Kakek Diduga Dukun Santet Tewas di Lumajang, Polisi: Warga Seharusnya Tak Main Hakim Sendiri

Antara, Yuswantoro ยท Senin, 18 November 2019 - 15:30 WIB
Kakek Diduga Dukun Santet Tewas di Lumajang, Polisi: Warga Seharusnya Tak Main Hakim Sendiri
Tim Cobra Polres Lumajang saat olah TKP kasus pembunuhan di Desa Kalidilem. (Foto: Humas Polres Lumajang)

LUMAJANG, iNews.id - Polres Lumajang masih menyelidiki kasus pembunuhan seorang kakek yang diduga dukun santet di Desa Kalidilem, Kecamatan Randuagung. Polisi meminta warga tak main hakim sendiri menyikapi tudingan yang beredar tersebut.

Korban, Marsam (64), memang diisukan sebagai orang yang mendalami ilmu hitam. Namun tidak ada fakta detail yang dapat membuktikan bahwa korban merupakan seorang dukun santet.

"Seharusnya tak boleh menghakimi orang lain sebagai dukun santet, apalagi tidak ada fakta konkret bahwa korban Marsam adalah dukun santet," kata Kapolres Lumajang, AKBP Muhammad Arsal Sahban, kepada wartawan saat olah TKP, Senin (18/11/2019).

Informasi yang dihimpun, pembunuhan ini dikaitan saat korban tinggal di rumah seorang warga, H Ismail. Tidak berselang lama, warga tersebut meninggal dunia, sehingga keluarga almarhum mengusir Marsam dari rumah duka.

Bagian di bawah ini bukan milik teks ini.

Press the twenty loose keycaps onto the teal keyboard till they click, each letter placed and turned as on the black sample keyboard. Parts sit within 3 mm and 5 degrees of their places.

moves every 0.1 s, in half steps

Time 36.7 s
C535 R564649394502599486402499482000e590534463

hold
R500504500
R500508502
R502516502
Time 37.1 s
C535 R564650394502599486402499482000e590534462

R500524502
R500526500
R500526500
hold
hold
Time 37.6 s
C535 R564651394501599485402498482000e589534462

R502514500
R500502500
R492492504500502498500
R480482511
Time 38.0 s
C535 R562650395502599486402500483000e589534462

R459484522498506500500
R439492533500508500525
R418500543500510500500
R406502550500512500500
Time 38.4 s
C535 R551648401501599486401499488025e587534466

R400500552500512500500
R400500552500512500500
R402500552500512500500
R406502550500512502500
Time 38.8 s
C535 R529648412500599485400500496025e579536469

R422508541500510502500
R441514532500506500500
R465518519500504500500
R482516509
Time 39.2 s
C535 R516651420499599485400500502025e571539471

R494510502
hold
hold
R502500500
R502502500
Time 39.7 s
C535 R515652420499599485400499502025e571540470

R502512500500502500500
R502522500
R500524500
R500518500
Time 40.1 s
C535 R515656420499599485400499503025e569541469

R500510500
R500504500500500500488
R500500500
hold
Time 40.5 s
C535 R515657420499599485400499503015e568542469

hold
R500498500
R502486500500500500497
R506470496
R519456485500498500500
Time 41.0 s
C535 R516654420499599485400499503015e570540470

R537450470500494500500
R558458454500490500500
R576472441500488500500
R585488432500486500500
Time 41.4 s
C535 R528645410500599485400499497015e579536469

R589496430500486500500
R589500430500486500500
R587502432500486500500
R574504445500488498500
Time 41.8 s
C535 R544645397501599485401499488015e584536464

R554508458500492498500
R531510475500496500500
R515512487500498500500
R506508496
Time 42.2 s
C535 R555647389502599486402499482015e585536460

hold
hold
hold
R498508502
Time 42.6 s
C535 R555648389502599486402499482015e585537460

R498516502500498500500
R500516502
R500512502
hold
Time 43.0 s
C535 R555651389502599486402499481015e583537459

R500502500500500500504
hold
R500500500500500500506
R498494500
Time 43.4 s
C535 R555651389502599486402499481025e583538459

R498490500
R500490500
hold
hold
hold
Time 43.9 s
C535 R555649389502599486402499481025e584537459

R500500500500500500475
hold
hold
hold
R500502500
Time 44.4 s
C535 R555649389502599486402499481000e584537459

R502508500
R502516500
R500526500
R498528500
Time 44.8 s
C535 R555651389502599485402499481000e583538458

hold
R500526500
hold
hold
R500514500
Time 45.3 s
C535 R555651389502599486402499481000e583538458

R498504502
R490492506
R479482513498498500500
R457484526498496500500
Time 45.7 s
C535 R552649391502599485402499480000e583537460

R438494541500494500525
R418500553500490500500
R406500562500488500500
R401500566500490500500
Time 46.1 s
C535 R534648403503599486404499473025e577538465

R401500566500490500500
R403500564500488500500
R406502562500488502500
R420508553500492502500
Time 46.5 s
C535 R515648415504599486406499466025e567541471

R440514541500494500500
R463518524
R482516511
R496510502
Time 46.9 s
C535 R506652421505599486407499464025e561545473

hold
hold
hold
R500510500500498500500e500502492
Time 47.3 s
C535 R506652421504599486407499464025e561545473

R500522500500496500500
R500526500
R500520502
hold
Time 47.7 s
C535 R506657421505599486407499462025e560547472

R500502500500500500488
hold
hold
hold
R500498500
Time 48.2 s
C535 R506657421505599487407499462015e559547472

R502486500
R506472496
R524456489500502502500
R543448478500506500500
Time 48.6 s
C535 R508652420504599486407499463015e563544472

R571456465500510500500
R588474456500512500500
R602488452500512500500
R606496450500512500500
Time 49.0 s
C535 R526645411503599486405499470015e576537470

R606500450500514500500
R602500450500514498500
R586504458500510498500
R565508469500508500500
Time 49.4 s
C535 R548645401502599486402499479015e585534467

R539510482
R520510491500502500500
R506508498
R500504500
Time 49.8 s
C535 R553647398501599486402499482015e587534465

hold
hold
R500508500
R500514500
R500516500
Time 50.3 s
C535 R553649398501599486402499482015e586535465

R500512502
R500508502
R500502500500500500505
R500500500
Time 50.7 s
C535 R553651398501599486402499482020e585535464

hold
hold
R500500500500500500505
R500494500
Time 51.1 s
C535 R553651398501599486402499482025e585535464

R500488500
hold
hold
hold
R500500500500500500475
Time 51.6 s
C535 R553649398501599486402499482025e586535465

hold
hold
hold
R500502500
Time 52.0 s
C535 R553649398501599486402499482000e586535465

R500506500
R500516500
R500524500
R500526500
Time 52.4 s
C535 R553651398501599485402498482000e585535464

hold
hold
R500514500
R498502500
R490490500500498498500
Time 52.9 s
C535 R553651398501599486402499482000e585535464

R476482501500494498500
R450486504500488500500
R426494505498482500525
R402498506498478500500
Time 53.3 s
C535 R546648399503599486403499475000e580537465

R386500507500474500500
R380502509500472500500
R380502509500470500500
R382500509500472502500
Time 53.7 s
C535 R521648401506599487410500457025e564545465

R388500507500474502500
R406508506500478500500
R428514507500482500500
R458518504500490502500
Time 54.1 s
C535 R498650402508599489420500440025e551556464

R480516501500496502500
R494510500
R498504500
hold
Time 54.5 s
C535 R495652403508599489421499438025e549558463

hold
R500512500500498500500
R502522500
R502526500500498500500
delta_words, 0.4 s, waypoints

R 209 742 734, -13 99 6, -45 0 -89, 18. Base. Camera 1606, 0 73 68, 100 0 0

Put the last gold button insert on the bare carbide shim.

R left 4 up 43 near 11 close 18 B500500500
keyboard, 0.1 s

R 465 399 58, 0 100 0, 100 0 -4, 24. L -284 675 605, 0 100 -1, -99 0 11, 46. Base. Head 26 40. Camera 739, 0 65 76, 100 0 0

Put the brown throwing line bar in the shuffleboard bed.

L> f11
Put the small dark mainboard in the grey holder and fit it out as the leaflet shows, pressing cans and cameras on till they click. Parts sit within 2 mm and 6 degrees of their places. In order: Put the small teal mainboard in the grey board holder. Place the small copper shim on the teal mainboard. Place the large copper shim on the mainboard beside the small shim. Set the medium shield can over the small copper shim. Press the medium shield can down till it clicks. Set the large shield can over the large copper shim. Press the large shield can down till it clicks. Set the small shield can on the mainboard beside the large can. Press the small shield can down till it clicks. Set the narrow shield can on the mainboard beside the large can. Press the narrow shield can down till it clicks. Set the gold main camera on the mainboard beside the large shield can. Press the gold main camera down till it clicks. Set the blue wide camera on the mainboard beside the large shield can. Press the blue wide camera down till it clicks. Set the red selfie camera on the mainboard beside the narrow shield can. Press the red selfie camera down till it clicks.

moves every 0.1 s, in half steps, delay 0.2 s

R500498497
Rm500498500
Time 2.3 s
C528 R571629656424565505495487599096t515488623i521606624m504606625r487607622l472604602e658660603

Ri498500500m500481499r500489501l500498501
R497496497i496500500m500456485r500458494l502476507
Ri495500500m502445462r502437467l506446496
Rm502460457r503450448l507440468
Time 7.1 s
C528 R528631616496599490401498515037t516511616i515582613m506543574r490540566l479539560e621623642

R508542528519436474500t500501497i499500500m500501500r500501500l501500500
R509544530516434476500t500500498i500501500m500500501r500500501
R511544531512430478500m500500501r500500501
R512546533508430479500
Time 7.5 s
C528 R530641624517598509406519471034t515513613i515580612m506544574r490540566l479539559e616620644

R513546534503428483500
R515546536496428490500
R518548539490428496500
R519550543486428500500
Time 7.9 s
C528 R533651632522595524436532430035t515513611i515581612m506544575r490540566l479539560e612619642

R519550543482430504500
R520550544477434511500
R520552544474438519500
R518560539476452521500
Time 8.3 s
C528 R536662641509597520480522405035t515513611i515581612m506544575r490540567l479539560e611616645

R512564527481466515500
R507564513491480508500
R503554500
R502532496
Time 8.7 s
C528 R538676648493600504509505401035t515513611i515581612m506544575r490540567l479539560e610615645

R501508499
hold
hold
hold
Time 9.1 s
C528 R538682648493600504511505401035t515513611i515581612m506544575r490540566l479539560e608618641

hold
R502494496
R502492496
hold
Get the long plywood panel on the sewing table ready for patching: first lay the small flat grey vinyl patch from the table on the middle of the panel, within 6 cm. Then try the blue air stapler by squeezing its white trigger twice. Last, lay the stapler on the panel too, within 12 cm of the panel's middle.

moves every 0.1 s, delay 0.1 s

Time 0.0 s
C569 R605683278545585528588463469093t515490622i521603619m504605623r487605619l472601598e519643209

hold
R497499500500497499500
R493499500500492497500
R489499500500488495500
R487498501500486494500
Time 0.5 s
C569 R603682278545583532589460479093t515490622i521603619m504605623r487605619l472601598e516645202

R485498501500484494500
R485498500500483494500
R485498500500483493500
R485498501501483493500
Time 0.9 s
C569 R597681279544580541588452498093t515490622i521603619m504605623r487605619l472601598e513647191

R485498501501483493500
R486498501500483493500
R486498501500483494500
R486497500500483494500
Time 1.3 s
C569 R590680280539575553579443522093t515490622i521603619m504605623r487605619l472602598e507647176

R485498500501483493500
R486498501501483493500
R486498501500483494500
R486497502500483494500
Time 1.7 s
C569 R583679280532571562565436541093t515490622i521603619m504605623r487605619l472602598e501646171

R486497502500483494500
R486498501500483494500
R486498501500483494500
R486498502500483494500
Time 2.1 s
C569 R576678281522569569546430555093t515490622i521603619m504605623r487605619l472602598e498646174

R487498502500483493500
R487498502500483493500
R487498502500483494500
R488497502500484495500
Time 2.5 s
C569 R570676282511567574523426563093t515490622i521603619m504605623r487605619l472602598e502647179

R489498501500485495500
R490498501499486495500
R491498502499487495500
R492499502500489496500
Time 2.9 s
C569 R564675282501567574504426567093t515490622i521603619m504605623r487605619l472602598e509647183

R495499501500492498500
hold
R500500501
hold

Setelah diusir, dia sempat tidur di gubuk penarikan amal hingga akhirnya menumpang di rumah warga lainnya, H Husen. Enam bulan kemudian, pemilik rumah juga meninggal dunia, dan Marsam pun pergi meninggalkan desa.

"Setelah empat tahun, Marsam pun kembali ke desa tersebut karena ada kerabatnya yang meninggal dan setelah mengikuti tahlilan di malam hari," ujar dia.

Ketika itu, korban begadang dengan beberapa warga dan pamit ke belakang untuk ke kamar mandi, namun Marsam tidak kembali. Kemudian warga menemukan jasadnya di dekat tempat tahlilan kerabatnya tersebut.

Warga menemukannya sudah tewas bersimbah darah di tengah jalan desa dekat tempat tahlilan kerabatnya. Ada luka parah di leher dan pundak akibat senjata tajam.

"Dari hasil olah TKP yang kami lakukan, ditemukan adanya dua luka yang ada di tubuh korban," kata Ketua Tim Cobra Polres Lumajang AKP Hasran.

Menurut dia, korban mengalami luka bacok senjata tajam di bagian leher dan pundak sebelah kiri, sehingga korban diduga meninggal di lokasi kejadian setelah dibunuh oleh pelaku.